3. Pour réduire les longs couloirs inutiles, favorisez un plan de type chambre d’hôtel, dont les unités sont aménagées en longueur, et non en largeur. « En disposant les bureaux de médecins sur la longueur, cela permet d’aménager la salle d’examen près de la fenêtre et le bureau de consultation à l’avant. On utilise un mur de verre givré pour la cloison afin de laisser pénétrer la lumière naturelle dans l’autre section », explique l’architecte Falardeau.
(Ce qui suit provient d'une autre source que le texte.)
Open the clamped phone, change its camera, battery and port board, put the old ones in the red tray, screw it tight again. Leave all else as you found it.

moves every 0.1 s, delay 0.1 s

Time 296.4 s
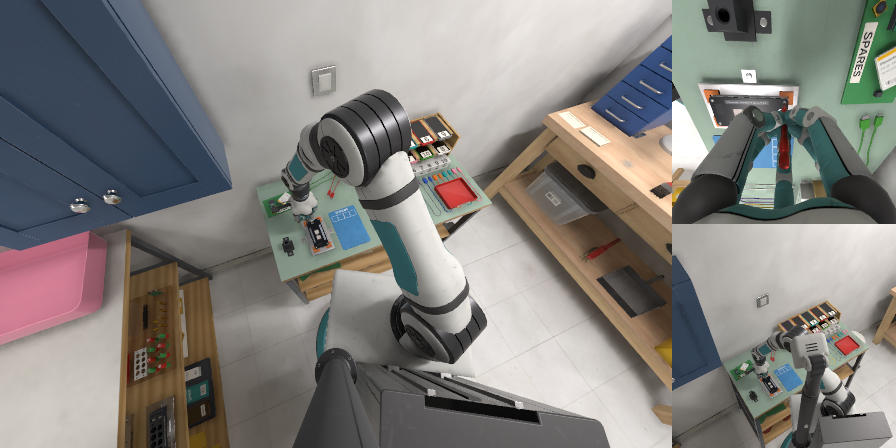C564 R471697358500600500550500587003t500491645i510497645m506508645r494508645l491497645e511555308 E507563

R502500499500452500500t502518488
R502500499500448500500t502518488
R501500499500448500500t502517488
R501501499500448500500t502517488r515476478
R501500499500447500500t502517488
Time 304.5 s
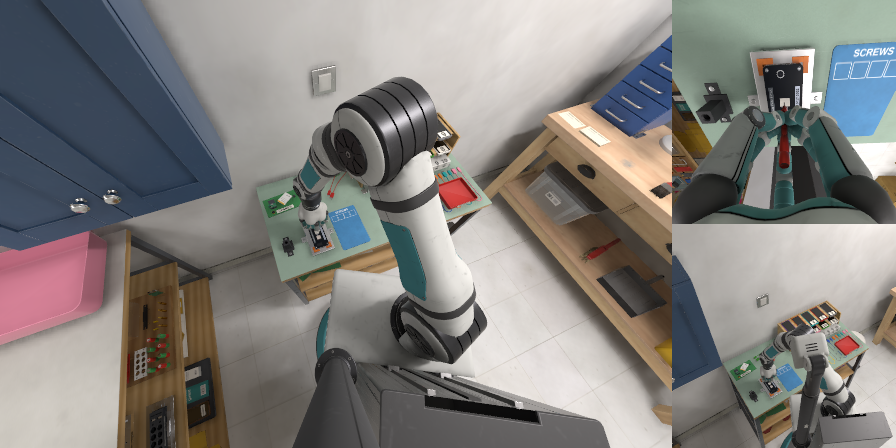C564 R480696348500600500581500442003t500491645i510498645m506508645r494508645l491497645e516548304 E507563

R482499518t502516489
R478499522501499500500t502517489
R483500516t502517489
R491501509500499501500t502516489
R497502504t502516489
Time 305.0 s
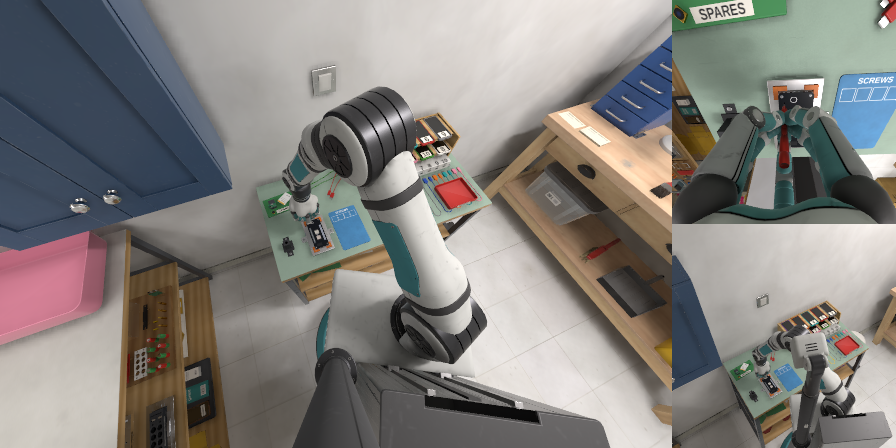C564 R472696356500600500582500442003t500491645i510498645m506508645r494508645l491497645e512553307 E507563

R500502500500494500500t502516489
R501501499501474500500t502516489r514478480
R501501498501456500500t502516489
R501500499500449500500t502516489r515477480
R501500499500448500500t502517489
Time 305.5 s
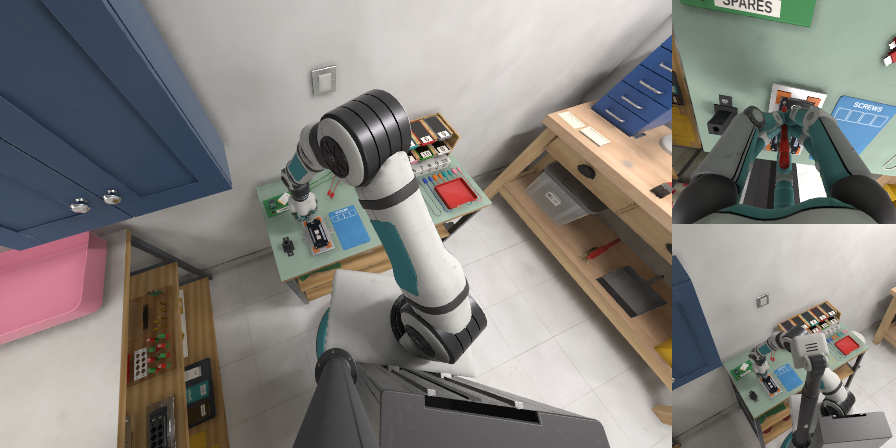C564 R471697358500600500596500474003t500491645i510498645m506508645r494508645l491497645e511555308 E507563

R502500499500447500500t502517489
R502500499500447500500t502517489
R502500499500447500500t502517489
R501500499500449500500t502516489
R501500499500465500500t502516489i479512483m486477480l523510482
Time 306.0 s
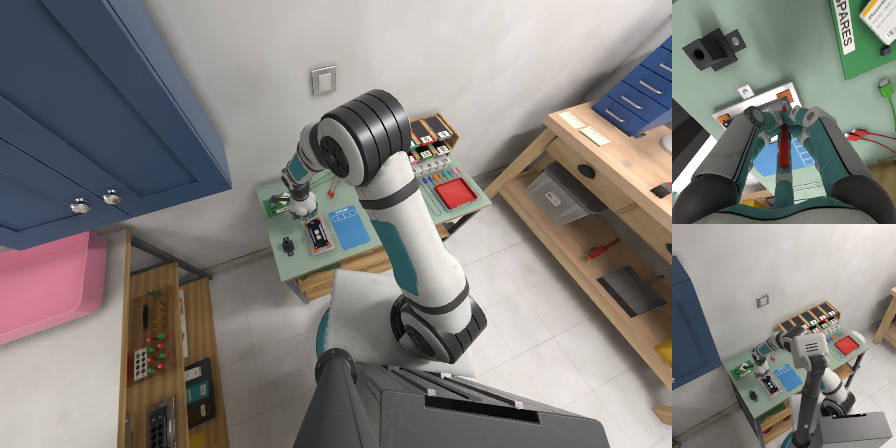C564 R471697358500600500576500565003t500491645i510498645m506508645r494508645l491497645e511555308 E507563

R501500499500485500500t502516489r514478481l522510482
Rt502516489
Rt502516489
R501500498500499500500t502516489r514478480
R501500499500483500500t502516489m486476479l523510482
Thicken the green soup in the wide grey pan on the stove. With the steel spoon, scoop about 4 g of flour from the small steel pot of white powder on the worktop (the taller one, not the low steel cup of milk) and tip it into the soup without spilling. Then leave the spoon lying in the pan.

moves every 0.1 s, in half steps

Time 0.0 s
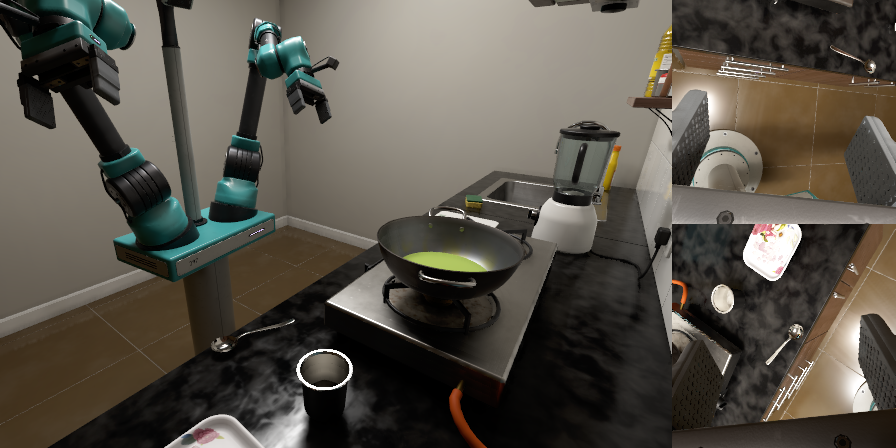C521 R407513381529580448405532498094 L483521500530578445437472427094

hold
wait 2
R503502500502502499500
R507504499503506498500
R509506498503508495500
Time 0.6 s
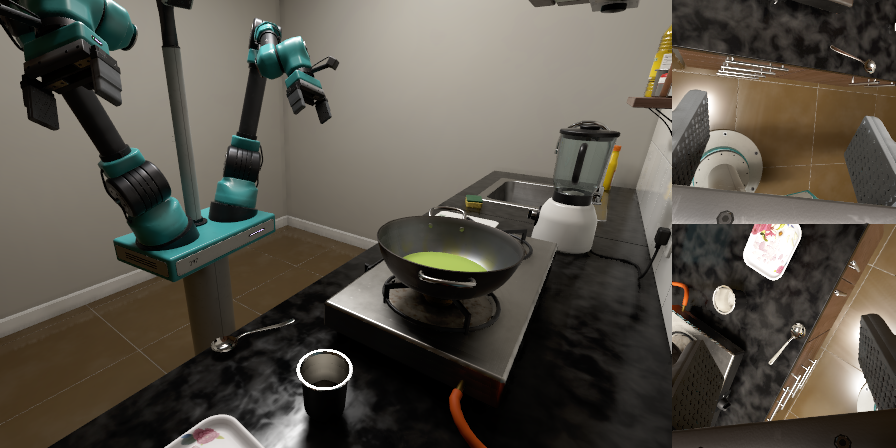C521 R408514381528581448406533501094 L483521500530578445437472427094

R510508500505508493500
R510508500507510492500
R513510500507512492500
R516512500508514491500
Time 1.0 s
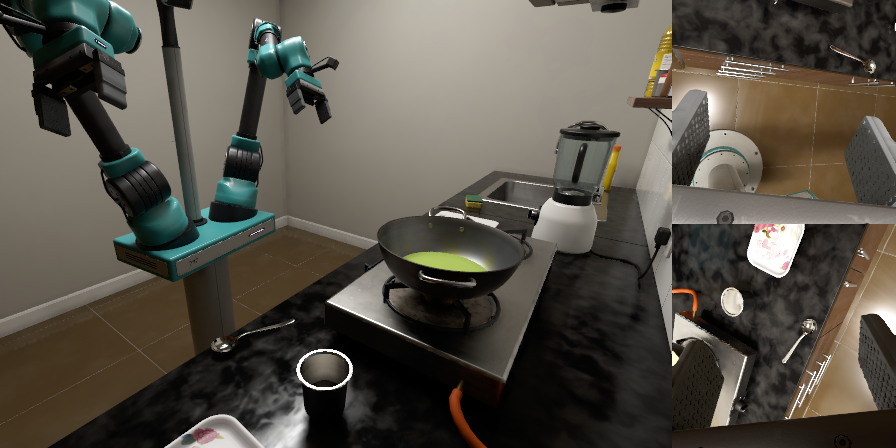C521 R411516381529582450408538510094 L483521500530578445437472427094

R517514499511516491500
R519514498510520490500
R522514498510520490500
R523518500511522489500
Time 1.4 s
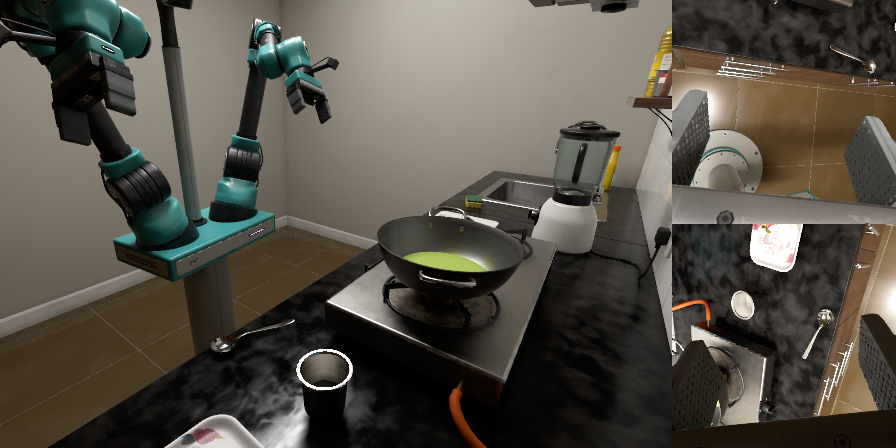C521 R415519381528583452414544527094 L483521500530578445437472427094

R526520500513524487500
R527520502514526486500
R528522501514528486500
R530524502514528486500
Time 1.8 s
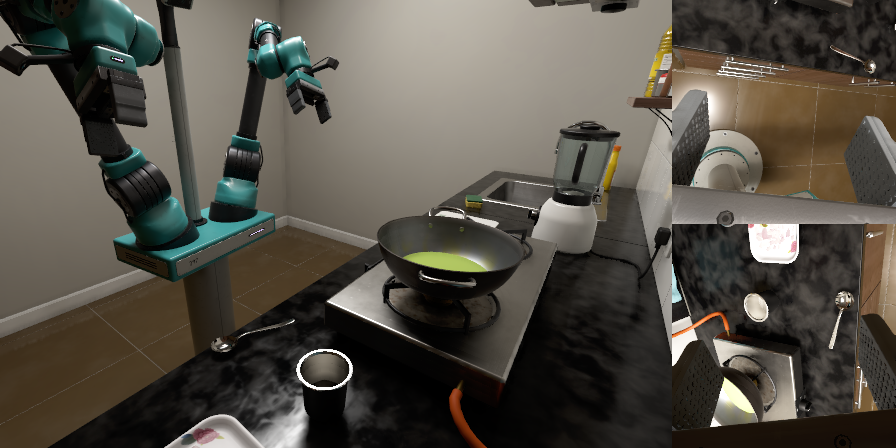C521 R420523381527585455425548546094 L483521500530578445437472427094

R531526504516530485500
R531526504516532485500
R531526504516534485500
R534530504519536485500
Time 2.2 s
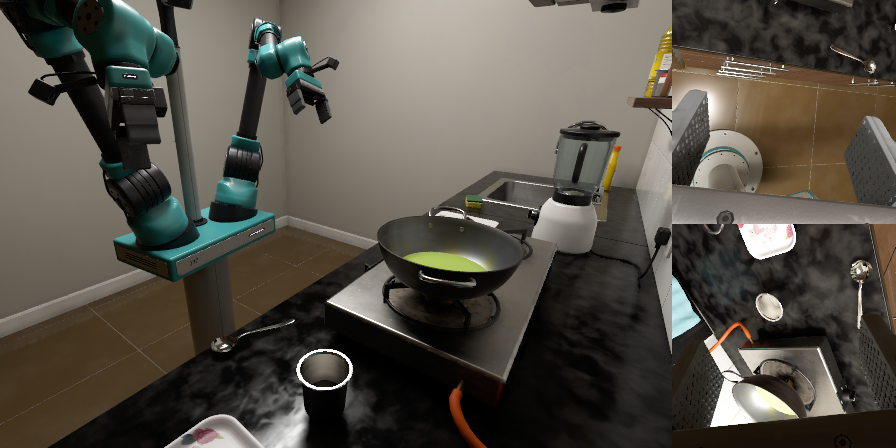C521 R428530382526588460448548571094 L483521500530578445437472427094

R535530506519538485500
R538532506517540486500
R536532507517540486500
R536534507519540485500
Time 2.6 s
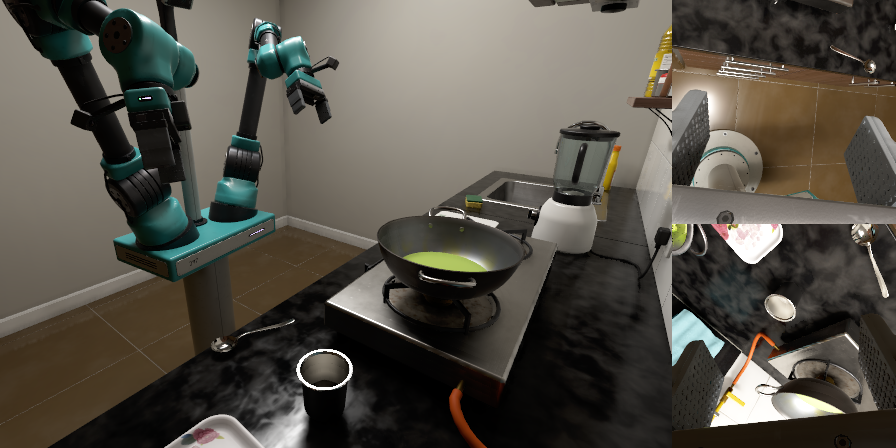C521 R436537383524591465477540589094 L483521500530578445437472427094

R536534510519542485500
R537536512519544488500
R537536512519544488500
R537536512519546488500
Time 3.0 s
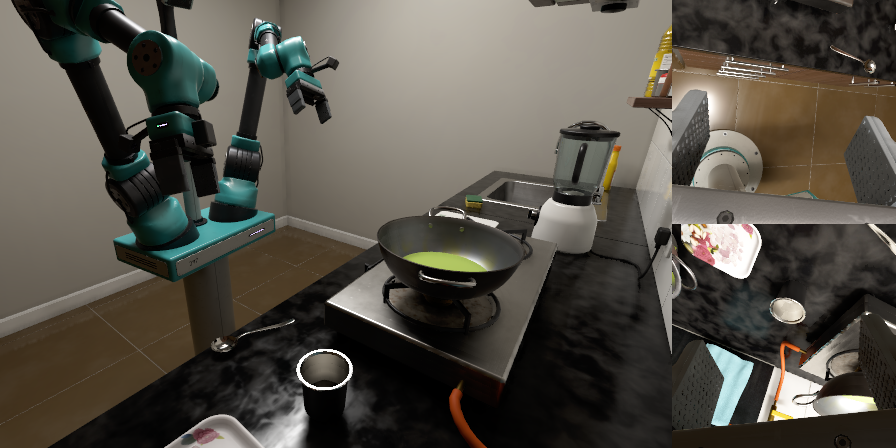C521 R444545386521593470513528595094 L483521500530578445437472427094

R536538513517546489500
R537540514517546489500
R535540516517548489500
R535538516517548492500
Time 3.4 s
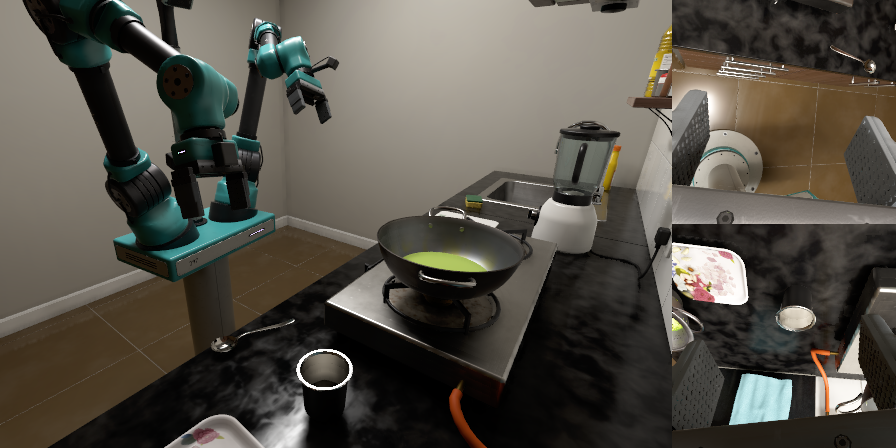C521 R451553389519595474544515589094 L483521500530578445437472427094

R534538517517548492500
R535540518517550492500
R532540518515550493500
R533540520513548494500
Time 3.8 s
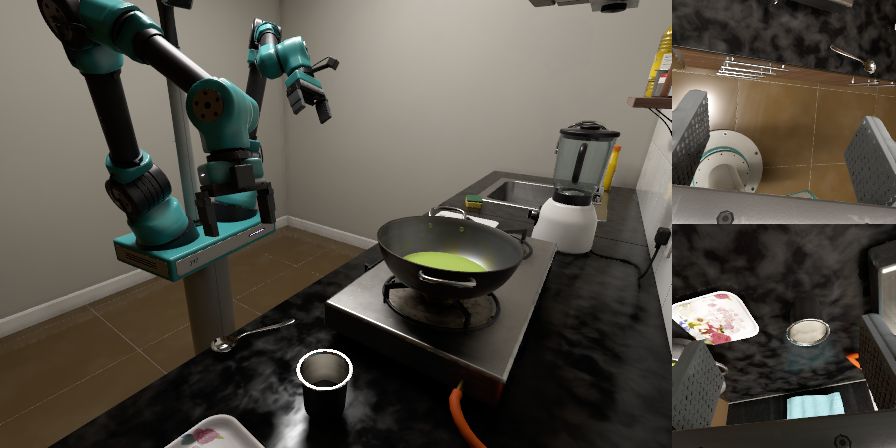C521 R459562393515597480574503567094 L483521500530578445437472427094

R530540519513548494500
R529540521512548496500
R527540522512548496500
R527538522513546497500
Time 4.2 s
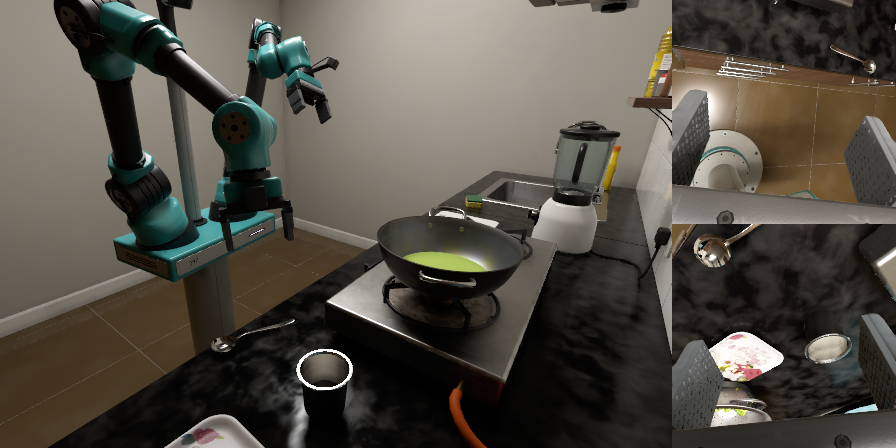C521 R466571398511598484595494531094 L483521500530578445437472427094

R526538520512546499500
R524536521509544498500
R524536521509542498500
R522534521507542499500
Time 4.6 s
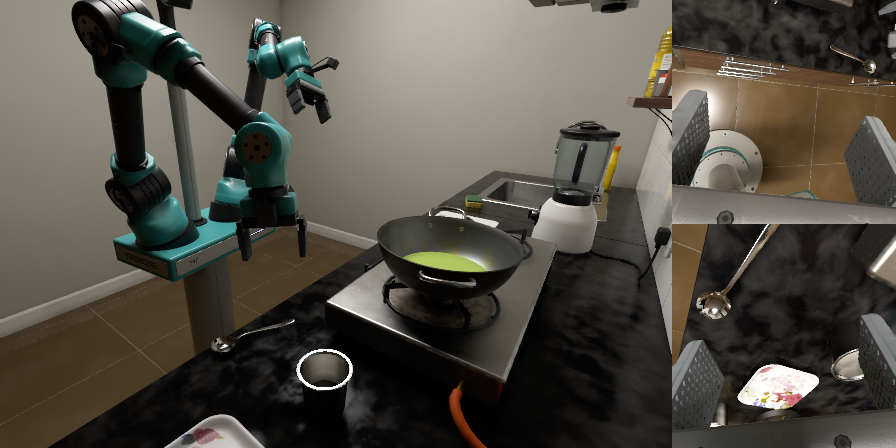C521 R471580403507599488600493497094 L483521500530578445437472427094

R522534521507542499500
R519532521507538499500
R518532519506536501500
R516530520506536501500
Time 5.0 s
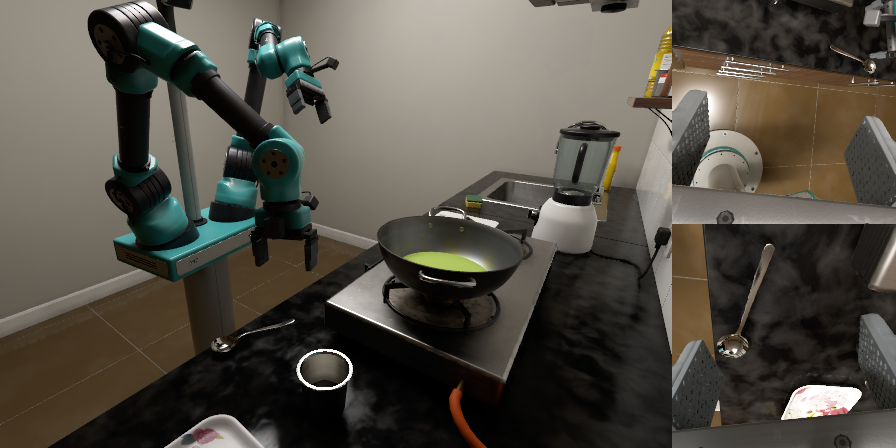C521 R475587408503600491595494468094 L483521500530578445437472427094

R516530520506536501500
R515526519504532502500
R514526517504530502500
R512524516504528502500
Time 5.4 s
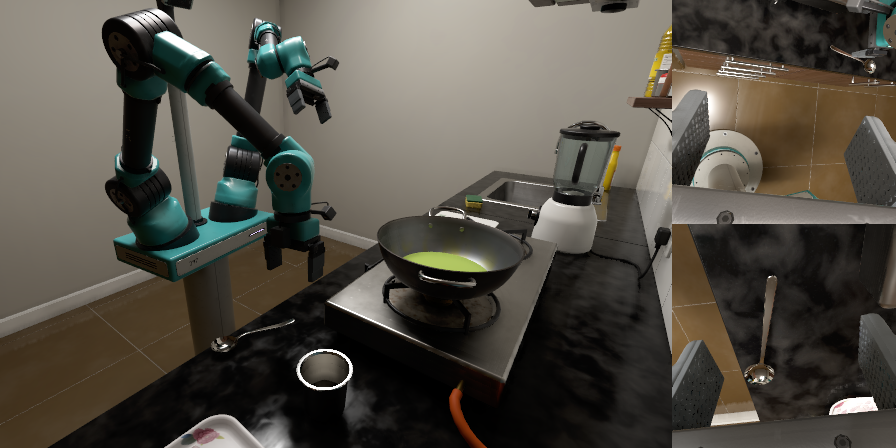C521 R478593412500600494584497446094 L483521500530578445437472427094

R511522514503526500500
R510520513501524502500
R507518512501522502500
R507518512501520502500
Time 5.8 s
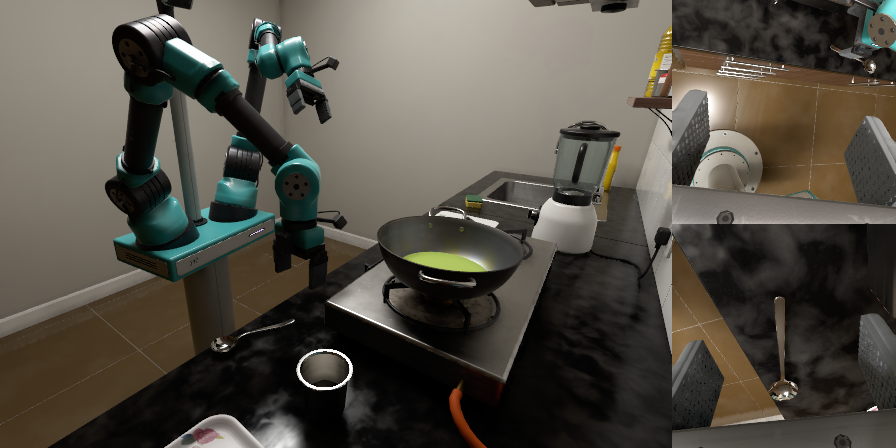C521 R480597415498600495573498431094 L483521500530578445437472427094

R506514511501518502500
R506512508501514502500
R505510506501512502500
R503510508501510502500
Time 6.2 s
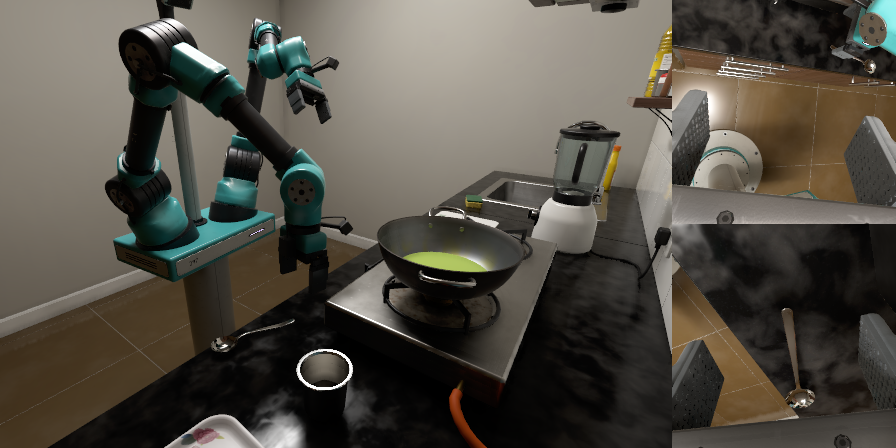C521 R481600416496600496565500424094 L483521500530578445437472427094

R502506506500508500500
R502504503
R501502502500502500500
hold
4. Toujours pour réduire la longueur des couloirs, aménagez les plus grands espaces, la salle de conférence et la cafétéria par exemple, dans les extrémités du bâtiment, recommande l’architecte.

5. Prévoyez des couloirs suffisamment larges dans l’éventualité où deux fauteuils roulants auraient à se croiser, avertit le Dr Jean-Philippe Lebel, du GMF Saint-Charles, à Terrebonne.

6. Les portes pleines sont belles, mais elles coûtent cher. Utilisez des coupe-feu et des bordures en caoutchouc autour des portes pour atténuer le son, suggère le Dr Samer Daher, directeur médical de la Cité Médicale Montréal.

7. Demandez aux architectes de varier l’emplacement des prises de courant de chaque côté d’un mur. « Deux prises situées vis-à-vis l’une de l’autre diminuent l’insonorisation entre deux pièces », avertit Alain Ferland, président du Groupe Médical GMA.

8. Prévoyez un système de climatisation et de chauffage indépendant dans chacun des cabinets de médecins, recommande Alain Ferland. Il en va du confort de chacun.

9. Utilisez un mobilier léger de couleur claire (voire une table), monté sur roulettes pour en faciliter le déplacement, pour donner l’impression d’avoir une pièce plus grande, indique l’architecte Serge Falardeau.